I get to make people laugh for a living.
I don't know if it gets better than that.


Wow, suddenly I'm envious.
I thought I had a great job at TechCrunch.
I think we work like 90 hours a week and I never get a vacation.
Thank you so much for joining us Ashton.
Always great to have you here.


Thank you.
Pleasure.



Ashton Kutcher started dabbling in tech startups a few years ago, but he is no longer a dabbler, as his his Disrupt interview with Charlie Rose last week made clear. Kutcher is an investor in a dozen tech companies, including Skype, Foursquare, Path, and Kevin Rose’s Milk. In this backstage interview with Sarah Lacy, he reveals that he is also an investor in AirBnB (whose CEO Brian Chesky was also at Disrupt) and why he thinks the company is different.

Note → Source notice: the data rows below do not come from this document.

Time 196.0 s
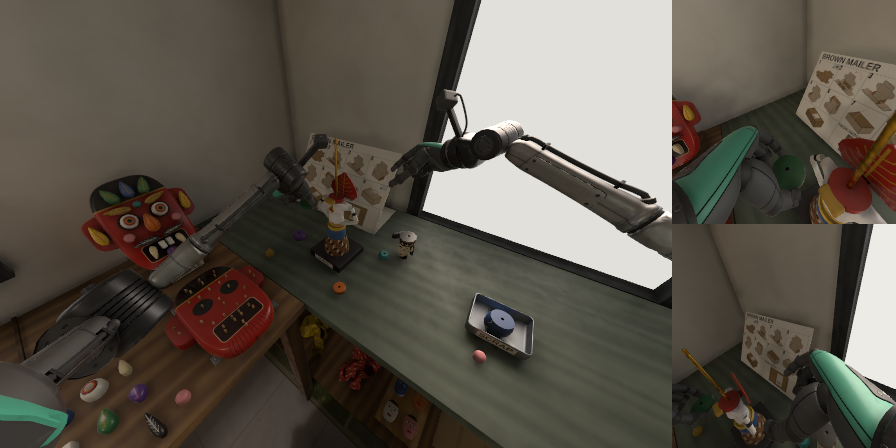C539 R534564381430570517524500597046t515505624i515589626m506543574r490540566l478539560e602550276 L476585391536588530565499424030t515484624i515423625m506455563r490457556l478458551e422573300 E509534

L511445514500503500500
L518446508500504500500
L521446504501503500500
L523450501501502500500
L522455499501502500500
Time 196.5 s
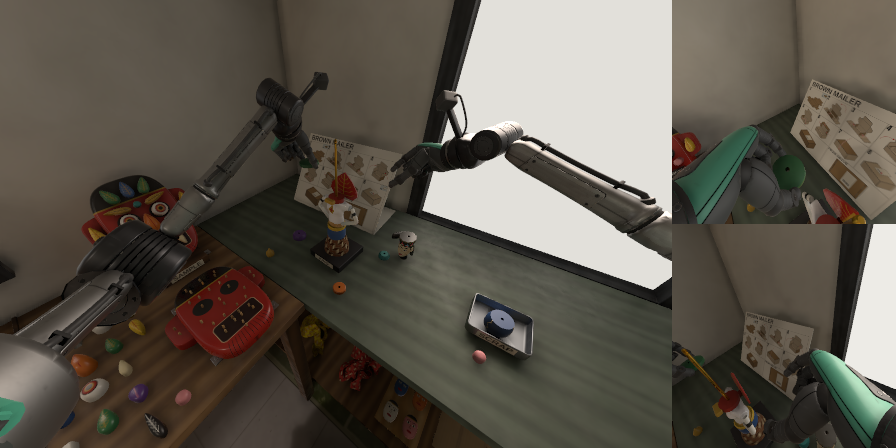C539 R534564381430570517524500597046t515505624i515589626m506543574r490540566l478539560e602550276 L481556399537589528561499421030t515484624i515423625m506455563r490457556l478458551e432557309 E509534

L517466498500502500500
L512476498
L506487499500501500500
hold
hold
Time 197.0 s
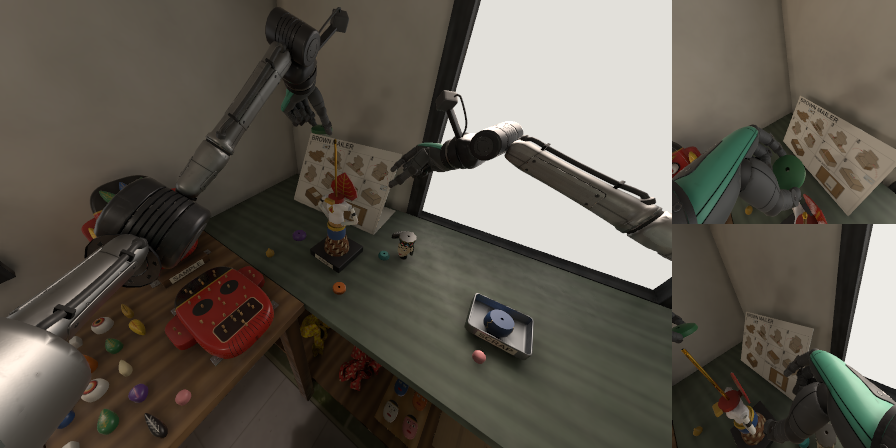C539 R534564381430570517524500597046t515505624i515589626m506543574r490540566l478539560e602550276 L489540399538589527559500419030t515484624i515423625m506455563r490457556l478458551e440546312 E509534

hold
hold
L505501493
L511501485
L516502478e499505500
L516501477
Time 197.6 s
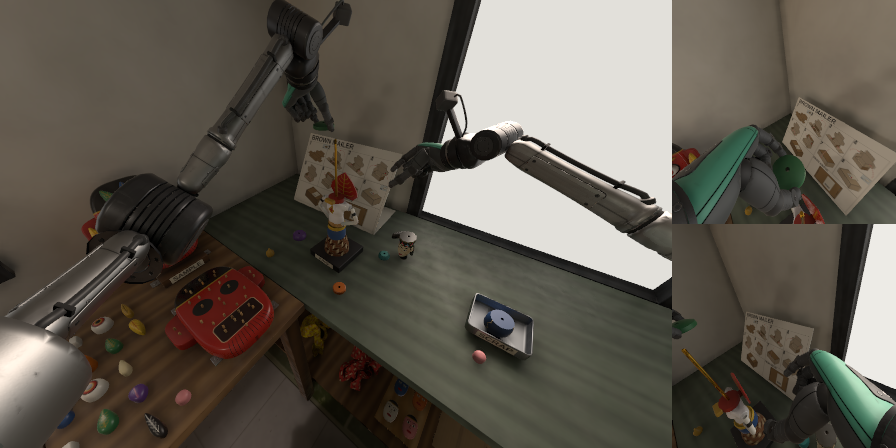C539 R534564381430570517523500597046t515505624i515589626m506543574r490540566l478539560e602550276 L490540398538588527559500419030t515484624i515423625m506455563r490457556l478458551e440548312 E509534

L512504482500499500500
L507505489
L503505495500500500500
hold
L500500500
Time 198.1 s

Kutcher talks about his approach to investing in startups. At first it was very much a leraning process for him. “I became an apprentice” to other tech investors, he says, because “I don’t like to fail.”


Will investing become more of a hobby now that he is about to start a full-time job replacing Charlie Sheen on the CBS sitcom Two and a Half Men? Not at all, he says. Sitcom hours are much more predictable than movie-set hours. You can expect Kutcher to keep investing.